Dans la nuit du mardi 26 au mercredi 27 novembre, tout Beyrouth est resté éveillé alors que les derniers raids israéliens terrorisaient encore la population, avant que le cessez-le-feu n’entre en vigueur vers 4 heures du matin. «Je ne me suis endormi qu’à 15 heures. Avant, c’était impossible, les bombardements étaient trop rapprochés.» témoin Louloua d’Ain El-Mreisseh.
Dans la soirée, des scènes de panique et d’énormes embouteillages se sont répétés dans la ville. Jusqu’alors épargnés, les habitants des quartiers comme Hamra et Ras Beyrouth, où s’était réfugiée une partie de la banlieue sud, fuyaient les frappes annoncées. “Je ne suis pas parti : nous risquions de mourir dans la voiture” justifie cet enseignant de l’Université américaine de Beyrouth.
Direction le sud
Mais au petit matin, lorsque le dernier drone israélien s’est retiré, dans les quartiers chiites, la population a commencé à célébrer la fin des bombardements. Les drapeaux du Hezbollah et de son allié chiite Amal ont été brandis aux carrefours stratégiques de la ville, comme pour mieux assurer le monde de la permanence de la « résistance ».
A Cola, à l’entrée de la grande gare routière, la foule a pris d’assaut les fourgons en partance vers le Sud. Et ce, même si l’autoroute était bloquée par le flux de voitures, valises et matelas derrière, revenant vers Nabatiyeh et Tyr, villes martyres. “Je me fiche de l’autorisation de l’armée (elle a demandé aux Libanais de ne pas encore entrer dans la zone frontalière, NDLR)Je rentre à la maison”, confirme un homme d’Aïta El-Chaab, un village situé à la frontière et entièrement détruit. « Même si cela signifie dormir dans une tente à côté des ruines de ma maison. Je reconstruirai petit à petit », ajoute-t-il.
Mais d’autres n’ont plus cette énergie, comme Hassan qui avoue « se sentir écrasé »montrant des vidéos de Khiam, son village, où, il y a quelques heures encore, combattaient combattants du Hezbollah et soldats de l’armée israélienne. “Reconstruire?
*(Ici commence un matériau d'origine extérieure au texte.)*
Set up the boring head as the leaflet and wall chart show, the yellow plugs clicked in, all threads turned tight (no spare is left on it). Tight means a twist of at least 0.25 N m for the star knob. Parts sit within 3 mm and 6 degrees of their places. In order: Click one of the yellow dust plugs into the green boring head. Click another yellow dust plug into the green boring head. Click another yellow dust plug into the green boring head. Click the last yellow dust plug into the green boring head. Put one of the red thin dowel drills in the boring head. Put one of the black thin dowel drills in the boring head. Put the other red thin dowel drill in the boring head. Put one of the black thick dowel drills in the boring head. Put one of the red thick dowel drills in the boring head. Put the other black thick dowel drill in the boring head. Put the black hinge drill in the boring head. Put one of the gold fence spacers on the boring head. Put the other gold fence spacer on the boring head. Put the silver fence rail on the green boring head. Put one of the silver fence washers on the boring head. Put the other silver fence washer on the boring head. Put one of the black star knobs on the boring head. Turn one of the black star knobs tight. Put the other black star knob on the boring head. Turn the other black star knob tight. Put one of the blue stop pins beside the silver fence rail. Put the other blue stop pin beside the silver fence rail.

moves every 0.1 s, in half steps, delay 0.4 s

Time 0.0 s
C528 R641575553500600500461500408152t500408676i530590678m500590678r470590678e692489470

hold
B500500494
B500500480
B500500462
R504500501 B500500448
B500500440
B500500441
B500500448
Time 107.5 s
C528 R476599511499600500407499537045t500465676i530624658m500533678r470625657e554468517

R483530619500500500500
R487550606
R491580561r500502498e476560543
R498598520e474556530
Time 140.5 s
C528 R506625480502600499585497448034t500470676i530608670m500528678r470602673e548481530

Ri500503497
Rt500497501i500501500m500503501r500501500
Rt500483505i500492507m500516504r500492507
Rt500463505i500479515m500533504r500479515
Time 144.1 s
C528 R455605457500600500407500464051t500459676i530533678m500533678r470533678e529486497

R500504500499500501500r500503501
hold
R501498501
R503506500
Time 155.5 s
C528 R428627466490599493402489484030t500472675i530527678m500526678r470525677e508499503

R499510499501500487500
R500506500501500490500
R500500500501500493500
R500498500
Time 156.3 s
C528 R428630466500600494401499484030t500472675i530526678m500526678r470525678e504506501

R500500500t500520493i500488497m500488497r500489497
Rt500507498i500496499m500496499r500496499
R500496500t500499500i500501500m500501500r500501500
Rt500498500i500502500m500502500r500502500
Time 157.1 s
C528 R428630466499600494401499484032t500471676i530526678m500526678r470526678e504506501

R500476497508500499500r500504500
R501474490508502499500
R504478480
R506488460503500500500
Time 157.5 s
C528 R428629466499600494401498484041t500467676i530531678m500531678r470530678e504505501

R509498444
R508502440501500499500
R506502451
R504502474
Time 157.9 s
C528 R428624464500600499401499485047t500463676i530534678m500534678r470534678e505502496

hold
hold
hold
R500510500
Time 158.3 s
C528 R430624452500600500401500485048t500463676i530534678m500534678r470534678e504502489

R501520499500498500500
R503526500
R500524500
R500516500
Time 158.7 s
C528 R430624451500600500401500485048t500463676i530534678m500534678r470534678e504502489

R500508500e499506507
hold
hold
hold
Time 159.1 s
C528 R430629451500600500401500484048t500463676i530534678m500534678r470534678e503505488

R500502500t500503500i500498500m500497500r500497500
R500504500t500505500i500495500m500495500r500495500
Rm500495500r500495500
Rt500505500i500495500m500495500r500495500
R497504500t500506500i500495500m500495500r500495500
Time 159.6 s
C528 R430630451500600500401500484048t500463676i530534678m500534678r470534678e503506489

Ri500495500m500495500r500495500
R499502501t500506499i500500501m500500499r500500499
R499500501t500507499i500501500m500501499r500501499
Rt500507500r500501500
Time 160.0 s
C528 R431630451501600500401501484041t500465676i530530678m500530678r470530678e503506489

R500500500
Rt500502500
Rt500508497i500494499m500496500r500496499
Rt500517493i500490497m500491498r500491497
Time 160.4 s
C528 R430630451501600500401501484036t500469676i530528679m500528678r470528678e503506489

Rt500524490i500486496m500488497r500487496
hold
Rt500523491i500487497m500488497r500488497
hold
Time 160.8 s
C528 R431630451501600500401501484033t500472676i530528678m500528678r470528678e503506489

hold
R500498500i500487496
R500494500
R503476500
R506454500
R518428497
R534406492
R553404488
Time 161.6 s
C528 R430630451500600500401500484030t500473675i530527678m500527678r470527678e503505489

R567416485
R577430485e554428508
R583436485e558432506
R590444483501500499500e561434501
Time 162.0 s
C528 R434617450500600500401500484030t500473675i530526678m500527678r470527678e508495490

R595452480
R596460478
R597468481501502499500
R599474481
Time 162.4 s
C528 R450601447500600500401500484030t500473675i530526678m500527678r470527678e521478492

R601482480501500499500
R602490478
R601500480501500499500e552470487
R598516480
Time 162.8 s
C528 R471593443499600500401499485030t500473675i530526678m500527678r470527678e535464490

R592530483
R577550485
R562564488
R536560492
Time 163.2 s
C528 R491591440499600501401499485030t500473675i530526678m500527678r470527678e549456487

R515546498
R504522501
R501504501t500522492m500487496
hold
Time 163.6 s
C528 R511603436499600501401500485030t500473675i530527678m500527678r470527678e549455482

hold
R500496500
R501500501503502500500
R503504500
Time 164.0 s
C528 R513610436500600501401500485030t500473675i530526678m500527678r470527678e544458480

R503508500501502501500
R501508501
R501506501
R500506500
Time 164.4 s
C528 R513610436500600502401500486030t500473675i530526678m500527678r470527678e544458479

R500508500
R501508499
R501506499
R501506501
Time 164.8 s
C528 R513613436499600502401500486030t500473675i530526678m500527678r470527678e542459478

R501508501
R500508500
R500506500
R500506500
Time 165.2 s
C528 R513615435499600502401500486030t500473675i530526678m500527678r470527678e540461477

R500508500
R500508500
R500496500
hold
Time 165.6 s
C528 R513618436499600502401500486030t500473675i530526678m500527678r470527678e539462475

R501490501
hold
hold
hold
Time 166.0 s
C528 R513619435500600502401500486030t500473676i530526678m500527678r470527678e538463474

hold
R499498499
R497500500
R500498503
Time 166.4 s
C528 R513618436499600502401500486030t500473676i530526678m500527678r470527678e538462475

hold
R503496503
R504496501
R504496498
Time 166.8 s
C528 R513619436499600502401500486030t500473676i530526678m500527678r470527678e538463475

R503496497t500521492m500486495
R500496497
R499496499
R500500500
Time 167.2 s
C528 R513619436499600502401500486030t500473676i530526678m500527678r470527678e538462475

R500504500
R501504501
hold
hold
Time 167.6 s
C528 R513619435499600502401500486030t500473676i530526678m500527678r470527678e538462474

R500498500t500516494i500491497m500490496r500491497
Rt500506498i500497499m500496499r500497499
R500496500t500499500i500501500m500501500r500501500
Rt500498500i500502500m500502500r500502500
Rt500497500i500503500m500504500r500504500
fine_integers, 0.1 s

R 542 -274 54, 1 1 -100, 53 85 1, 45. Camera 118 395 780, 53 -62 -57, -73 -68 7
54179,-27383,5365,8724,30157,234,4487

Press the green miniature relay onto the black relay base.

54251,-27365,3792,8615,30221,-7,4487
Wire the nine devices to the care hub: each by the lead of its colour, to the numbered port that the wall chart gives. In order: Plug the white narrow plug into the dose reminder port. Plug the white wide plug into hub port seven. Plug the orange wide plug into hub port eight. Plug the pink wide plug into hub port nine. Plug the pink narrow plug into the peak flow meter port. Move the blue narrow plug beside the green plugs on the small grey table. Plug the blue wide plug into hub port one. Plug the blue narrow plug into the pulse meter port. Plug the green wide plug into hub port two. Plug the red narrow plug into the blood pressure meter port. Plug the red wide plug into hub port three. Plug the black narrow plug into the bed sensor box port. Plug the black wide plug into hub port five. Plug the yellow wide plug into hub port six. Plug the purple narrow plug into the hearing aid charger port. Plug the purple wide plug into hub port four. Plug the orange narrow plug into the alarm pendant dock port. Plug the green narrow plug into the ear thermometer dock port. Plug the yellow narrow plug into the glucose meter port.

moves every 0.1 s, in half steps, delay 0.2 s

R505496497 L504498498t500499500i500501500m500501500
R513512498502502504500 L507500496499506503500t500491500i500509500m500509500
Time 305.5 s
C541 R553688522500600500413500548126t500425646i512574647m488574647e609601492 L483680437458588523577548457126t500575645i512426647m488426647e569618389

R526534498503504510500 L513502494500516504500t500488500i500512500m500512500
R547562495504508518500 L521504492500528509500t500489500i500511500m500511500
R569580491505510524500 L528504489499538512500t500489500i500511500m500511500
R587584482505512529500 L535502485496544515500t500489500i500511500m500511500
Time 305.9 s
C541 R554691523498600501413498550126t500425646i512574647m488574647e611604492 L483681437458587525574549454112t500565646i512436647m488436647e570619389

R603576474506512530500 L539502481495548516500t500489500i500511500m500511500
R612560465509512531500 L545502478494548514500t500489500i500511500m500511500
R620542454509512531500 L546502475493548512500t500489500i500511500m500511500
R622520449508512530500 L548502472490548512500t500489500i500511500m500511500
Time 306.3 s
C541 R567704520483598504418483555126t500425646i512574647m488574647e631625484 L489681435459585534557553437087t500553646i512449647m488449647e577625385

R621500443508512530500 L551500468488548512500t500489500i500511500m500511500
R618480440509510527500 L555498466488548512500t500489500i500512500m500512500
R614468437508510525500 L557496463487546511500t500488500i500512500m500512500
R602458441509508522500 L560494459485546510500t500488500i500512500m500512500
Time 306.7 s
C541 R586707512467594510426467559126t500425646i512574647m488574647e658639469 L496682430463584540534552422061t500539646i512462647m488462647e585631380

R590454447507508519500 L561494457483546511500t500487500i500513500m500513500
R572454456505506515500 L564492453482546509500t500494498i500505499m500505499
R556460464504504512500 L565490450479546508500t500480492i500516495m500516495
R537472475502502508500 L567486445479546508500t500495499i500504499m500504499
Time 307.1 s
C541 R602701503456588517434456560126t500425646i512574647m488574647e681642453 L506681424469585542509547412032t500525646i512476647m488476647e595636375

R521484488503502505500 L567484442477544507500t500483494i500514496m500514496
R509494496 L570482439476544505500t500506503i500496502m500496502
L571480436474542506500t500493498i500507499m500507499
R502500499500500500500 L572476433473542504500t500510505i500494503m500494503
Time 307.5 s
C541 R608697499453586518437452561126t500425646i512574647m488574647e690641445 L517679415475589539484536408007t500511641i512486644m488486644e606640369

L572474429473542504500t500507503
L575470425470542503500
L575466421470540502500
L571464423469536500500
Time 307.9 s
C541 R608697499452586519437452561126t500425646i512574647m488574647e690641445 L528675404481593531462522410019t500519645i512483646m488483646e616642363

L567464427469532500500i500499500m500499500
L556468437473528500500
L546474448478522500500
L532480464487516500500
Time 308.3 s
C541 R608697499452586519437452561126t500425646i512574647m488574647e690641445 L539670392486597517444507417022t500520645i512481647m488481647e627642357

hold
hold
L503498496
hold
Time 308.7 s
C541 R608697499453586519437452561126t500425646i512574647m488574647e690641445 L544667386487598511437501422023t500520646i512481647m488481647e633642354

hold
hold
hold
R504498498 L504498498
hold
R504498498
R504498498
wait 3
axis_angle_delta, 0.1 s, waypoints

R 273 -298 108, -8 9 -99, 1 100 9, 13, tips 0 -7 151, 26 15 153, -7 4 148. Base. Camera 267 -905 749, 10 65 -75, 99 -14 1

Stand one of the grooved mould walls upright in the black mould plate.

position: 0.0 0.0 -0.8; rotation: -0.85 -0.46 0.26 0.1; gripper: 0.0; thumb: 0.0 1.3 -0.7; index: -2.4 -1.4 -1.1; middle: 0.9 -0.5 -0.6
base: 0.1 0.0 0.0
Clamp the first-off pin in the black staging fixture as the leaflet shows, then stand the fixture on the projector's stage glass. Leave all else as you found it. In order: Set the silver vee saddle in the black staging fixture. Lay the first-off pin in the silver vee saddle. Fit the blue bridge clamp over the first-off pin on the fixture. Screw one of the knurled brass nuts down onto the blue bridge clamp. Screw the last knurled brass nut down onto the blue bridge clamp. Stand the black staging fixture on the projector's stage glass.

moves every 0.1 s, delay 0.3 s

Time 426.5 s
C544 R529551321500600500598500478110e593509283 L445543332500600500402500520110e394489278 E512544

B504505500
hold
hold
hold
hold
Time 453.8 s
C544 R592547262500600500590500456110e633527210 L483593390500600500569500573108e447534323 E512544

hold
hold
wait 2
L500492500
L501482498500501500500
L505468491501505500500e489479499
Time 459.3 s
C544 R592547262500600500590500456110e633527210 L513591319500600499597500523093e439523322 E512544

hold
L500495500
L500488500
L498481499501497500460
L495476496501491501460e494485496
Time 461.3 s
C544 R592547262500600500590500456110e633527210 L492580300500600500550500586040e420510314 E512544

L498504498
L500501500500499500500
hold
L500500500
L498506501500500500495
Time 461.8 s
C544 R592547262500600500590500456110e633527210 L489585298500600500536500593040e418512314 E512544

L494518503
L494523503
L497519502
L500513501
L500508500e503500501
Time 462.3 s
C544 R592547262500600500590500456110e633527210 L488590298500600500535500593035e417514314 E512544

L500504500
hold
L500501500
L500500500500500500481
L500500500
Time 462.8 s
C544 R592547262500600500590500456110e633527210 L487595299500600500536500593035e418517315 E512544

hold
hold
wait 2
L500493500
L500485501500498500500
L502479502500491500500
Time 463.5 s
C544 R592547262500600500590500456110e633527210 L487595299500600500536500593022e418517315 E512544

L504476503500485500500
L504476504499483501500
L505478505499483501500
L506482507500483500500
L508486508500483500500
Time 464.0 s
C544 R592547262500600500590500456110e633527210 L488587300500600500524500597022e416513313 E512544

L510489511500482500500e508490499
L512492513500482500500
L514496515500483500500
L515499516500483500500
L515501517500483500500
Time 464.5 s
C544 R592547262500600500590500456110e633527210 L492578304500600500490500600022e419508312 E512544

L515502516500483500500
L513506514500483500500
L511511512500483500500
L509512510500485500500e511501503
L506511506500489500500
Comme si c’était notre destin… Notre punition de toujours recommencer. »
En un an, 3 823 décès
En un peu plus d’un an de guerre, quelque 860 000 personnes ont été déplacées au Liban, selon la Banque mondiale. Au total, 3 823 personnes sont mortes, dont plus de 200 enfants, et près de 16 000 ont été blessées. La Banque mondiale estime en outre les pertes économiques à près d’un tiers du PIB du pays.
Le texte de cessez-le-feu, soutenu par les États-Unis, vise à permettre la mise en œuvre réelle de la résolution 1701 de l’ONU, adoptée au lendemain de la guerre de 2006. Ses conditions n’ont cependant jamais été respectées : malgré la présence de la force intérimaire des Nations Unies (FINUL), le Hezbollah est rapidement réintervenu au sud du fleuve Litani, dont il était censé se tenir à l’écart.
Au-delà de son mécanisme technique, tout le monde au Liban est conscient de la fragilité du processus. Benyamin Netanyahu a également assuré qu’Israël se réservait le droit d’attaquer le Liban, “si le Hezbollah rompt l’accord”.
Influencez-vous Hezbollah
Pour le Liban, ce cessez-le-feu ouvre une période de défis majeurs. Et comme toujours, cela s’accompagne de tensions potentielles. S’il ne fait guère de doute que le Hezbollah est sorti affaibli de son conflit avec Israël, la question de son influence sur le jeu communautaire reste en suspens. Hassan Fadlallah, député du Hezbollah, a déclaré à l’agence Reuters que son mouvement se tiendrait aux côtés des déplacés, pour reconstruire les régions dévastées. «Dès maintenant, nous confirmons que la résistance (et le Hezbollah) restera, continuera, poursuivra ses activités », dit-il. Une manière de rappeler que le Hezbollah conserve son contrôle sur la communauté chiite et participera aux décisions qui pourraient être prises au nom de l’État.
De ce point de vue, le premier test sera l’élection d’un Président de la République, poste vacant depuis le départ de Michel Aoun, en 2022. Cette élection devrait permettre de jauger le rapport de force entre le camp du 14 Mars , pro-occidentale, et celle du 8 mars, favorable à l’Iran et à « l’axe de la résistance » dont la stratégie de front commun s’est avérée, ici, un échec cuisant.